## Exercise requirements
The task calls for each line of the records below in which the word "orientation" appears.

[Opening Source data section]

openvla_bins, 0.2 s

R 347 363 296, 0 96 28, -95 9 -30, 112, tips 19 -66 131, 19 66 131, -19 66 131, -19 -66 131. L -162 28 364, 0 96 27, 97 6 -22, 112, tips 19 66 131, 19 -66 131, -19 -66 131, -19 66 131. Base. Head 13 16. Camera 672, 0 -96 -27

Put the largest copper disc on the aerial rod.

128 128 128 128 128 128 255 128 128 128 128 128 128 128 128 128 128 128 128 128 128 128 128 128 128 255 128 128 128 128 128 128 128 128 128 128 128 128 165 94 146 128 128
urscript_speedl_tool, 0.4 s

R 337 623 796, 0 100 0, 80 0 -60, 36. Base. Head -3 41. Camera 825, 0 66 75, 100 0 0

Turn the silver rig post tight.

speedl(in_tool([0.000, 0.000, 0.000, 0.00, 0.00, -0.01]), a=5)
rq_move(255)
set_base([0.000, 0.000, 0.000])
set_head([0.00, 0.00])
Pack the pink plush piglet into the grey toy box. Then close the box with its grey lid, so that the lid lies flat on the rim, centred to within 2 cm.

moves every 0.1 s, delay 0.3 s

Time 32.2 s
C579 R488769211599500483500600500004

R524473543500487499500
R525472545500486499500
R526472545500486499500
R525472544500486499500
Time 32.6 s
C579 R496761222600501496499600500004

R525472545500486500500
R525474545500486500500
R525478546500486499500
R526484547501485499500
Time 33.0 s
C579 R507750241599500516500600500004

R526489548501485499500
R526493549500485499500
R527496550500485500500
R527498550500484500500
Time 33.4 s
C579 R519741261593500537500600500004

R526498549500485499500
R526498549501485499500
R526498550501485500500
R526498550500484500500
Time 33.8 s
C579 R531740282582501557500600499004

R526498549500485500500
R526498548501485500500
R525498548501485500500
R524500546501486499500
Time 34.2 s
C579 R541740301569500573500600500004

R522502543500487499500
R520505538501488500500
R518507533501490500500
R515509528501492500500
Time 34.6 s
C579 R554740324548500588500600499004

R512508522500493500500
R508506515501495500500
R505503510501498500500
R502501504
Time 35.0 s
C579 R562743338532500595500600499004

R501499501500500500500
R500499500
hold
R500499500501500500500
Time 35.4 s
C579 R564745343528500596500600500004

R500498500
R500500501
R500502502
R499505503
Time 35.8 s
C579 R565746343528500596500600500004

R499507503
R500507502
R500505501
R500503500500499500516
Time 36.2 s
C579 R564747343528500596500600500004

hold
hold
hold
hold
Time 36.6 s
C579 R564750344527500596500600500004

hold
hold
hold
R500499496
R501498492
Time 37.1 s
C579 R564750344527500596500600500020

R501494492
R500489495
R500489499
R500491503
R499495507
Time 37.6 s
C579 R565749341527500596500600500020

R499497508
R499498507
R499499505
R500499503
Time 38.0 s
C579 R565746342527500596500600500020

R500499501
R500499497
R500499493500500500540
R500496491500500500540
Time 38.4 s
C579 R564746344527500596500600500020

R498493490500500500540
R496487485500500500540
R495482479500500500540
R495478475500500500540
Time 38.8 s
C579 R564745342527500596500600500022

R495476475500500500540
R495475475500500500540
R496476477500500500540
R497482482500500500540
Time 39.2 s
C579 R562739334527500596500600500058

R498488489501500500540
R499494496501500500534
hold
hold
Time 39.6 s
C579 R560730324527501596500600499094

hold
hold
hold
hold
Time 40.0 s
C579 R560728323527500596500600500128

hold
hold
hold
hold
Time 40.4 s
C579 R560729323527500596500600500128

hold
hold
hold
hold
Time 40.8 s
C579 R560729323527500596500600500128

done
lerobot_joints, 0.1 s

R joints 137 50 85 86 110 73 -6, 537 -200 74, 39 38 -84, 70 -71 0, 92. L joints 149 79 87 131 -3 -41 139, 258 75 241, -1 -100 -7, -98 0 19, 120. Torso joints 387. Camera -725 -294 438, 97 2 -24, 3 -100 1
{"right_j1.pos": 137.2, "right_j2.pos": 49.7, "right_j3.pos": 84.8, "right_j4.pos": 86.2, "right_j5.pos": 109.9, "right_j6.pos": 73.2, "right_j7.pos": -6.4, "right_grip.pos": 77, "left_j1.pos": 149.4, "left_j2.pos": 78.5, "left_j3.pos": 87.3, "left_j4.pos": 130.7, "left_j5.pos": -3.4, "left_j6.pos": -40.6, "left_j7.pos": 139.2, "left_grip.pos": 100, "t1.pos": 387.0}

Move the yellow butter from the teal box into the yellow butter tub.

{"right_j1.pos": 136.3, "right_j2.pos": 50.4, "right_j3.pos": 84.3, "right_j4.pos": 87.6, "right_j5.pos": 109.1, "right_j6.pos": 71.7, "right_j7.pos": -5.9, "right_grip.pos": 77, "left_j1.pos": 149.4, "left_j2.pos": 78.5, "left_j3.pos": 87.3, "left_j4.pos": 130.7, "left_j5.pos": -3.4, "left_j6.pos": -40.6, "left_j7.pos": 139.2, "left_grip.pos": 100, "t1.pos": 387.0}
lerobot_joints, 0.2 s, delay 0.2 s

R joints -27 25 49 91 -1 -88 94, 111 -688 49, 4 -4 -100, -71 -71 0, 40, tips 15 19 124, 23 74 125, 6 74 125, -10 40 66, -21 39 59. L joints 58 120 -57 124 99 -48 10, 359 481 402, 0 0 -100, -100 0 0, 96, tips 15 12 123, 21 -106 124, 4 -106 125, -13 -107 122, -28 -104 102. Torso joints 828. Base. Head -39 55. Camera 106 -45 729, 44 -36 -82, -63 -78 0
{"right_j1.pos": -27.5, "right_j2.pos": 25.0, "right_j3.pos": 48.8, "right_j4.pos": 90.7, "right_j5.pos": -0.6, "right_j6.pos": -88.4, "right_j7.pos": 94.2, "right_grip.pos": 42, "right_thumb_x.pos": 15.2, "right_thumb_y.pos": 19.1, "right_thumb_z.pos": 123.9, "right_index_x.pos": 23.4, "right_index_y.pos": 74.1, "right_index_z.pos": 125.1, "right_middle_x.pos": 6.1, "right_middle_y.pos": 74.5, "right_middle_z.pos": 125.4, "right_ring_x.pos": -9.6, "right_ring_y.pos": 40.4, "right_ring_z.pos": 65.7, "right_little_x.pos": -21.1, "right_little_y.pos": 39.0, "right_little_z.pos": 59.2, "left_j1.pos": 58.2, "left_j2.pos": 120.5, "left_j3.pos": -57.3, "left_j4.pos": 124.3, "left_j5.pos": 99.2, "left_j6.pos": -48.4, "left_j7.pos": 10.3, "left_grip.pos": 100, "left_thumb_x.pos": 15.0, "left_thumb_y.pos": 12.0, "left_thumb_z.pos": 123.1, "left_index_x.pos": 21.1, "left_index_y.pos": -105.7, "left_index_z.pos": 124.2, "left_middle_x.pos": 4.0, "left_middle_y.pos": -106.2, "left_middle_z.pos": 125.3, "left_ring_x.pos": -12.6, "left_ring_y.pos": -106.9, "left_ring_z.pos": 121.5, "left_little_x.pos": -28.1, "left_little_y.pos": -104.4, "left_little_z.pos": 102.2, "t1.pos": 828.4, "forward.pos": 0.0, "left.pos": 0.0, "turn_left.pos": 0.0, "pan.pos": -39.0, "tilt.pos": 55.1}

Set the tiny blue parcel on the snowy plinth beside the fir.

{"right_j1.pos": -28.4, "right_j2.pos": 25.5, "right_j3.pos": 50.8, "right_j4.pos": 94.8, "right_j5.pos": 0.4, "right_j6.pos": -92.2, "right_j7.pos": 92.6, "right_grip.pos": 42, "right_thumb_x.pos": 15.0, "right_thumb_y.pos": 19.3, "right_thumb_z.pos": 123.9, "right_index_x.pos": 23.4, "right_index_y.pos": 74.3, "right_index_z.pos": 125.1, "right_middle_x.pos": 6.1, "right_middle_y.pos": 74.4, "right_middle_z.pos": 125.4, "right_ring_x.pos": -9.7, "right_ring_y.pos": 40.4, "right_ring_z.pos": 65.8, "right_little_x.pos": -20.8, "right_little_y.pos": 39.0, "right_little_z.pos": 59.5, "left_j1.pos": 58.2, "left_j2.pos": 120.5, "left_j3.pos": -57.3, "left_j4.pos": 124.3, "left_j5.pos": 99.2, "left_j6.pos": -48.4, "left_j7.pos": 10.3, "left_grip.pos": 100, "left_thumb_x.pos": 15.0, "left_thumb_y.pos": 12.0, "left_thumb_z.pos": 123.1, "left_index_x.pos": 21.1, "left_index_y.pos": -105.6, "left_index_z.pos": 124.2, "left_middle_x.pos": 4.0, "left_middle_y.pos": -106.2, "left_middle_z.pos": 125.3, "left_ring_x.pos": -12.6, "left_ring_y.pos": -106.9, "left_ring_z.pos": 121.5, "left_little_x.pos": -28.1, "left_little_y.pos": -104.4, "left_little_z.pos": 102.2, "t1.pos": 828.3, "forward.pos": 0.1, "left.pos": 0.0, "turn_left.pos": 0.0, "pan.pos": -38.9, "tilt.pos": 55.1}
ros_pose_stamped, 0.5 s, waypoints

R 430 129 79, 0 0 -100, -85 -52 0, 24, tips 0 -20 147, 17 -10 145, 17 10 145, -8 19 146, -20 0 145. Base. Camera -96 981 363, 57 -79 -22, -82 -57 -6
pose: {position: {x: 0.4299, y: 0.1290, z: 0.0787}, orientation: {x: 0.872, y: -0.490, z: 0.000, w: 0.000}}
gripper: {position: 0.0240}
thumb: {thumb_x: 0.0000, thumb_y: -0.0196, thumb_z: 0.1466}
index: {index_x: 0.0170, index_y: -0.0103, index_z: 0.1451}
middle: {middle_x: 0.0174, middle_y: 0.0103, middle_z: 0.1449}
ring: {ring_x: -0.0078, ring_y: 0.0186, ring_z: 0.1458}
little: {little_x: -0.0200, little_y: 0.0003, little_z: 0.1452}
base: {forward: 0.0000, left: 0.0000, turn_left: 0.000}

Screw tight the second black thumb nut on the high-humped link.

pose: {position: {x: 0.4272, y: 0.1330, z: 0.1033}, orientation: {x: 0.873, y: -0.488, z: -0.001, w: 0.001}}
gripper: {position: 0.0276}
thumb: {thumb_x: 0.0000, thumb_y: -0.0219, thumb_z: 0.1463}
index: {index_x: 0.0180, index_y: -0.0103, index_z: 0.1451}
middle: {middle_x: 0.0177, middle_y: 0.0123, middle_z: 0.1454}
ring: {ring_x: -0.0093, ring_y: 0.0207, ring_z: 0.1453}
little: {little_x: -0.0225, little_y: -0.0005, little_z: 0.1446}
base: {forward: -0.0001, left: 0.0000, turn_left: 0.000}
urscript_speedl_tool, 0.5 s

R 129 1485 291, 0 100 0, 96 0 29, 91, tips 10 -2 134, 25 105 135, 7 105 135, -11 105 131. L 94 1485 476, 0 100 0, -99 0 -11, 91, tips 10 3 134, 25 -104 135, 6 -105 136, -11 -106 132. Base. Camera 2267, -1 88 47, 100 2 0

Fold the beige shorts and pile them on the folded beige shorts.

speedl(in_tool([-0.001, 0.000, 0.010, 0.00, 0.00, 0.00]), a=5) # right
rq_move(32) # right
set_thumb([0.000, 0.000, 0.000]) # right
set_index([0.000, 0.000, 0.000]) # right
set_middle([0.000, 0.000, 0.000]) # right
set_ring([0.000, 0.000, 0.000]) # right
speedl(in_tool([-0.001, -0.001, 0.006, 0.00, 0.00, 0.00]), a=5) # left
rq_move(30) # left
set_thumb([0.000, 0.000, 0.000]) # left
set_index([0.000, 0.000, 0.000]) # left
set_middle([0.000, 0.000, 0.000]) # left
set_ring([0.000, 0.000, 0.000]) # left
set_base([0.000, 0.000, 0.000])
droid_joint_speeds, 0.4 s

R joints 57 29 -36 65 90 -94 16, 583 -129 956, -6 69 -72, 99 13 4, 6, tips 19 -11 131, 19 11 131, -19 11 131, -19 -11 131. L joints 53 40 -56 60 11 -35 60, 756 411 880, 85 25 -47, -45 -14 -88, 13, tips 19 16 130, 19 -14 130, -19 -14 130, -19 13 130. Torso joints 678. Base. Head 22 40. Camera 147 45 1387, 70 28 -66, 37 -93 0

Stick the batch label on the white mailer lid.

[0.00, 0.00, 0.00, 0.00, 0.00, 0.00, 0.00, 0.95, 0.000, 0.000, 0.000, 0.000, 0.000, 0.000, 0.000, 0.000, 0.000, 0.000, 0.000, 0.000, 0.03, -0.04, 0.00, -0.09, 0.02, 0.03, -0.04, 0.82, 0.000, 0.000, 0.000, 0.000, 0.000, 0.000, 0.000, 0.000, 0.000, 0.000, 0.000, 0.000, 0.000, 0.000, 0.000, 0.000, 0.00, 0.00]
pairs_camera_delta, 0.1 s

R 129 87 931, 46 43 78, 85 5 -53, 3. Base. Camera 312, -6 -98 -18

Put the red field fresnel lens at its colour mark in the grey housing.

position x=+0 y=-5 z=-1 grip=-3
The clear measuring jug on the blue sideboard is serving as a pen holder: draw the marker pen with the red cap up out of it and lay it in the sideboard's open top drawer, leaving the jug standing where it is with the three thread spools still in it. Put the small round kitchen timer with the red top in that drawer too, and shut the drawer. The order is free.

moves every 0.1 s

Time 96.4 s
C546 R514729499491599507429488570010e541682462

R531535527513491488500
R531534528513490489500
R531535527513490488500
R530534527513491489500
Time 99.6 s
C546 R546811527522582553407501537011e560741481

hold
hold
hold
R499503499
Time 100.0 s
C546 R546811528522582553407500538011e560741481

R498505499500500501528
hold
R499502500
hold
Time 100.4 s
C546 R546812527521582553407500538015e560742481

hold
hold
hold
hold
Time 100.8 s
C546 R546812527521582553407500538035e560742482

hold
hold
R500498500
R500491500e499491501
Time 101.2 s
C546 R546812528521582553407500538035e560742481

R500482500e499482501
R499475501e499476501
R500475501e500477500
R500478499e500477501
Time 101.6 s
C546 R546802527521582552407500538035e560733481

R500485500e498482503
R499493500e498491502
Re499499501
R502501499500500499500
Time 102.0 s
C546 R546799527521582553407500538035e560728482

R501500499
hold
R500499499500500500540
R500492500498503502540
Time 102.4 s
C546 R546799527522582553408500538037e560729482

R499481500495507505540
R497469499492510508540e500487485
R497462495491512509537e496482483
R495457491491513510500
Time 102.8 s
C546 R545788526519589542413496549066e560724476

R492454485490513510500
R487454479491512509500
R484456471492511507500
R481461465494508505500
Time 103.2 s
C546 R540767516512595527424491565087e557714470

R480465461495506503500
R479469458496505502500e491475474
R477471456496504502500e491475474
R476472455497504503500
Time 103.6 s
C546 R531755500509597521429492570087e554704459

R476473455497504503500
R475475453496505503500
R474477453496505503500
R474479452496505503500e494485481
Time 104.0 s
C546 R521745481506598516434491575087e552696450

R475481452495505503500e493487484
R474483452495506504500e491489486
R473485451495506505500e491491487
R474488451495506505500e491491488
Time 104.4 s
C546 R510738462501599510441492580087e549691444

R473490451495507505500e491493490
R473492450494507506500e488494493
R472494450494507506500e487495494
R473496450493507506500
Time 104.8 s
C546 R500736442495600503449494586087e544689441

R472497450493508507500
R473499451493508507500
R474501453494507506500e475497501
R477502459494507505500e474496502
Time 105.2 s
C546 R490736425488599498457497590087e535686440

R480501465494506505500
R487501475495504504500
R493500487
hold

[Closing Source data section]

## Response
pose: {position: {x: 0.4299, y: 0.1290, z: 0.0787}, orientation: {x: 0.872, y: -0.490, z: 0.000, w: 0.000}}
pose: {position: {x: 0.4272, y: 0.1330, z: 0.1033}, orientation: {x: 0.873, y: -0.488, z: -0.001, w: 0.001}}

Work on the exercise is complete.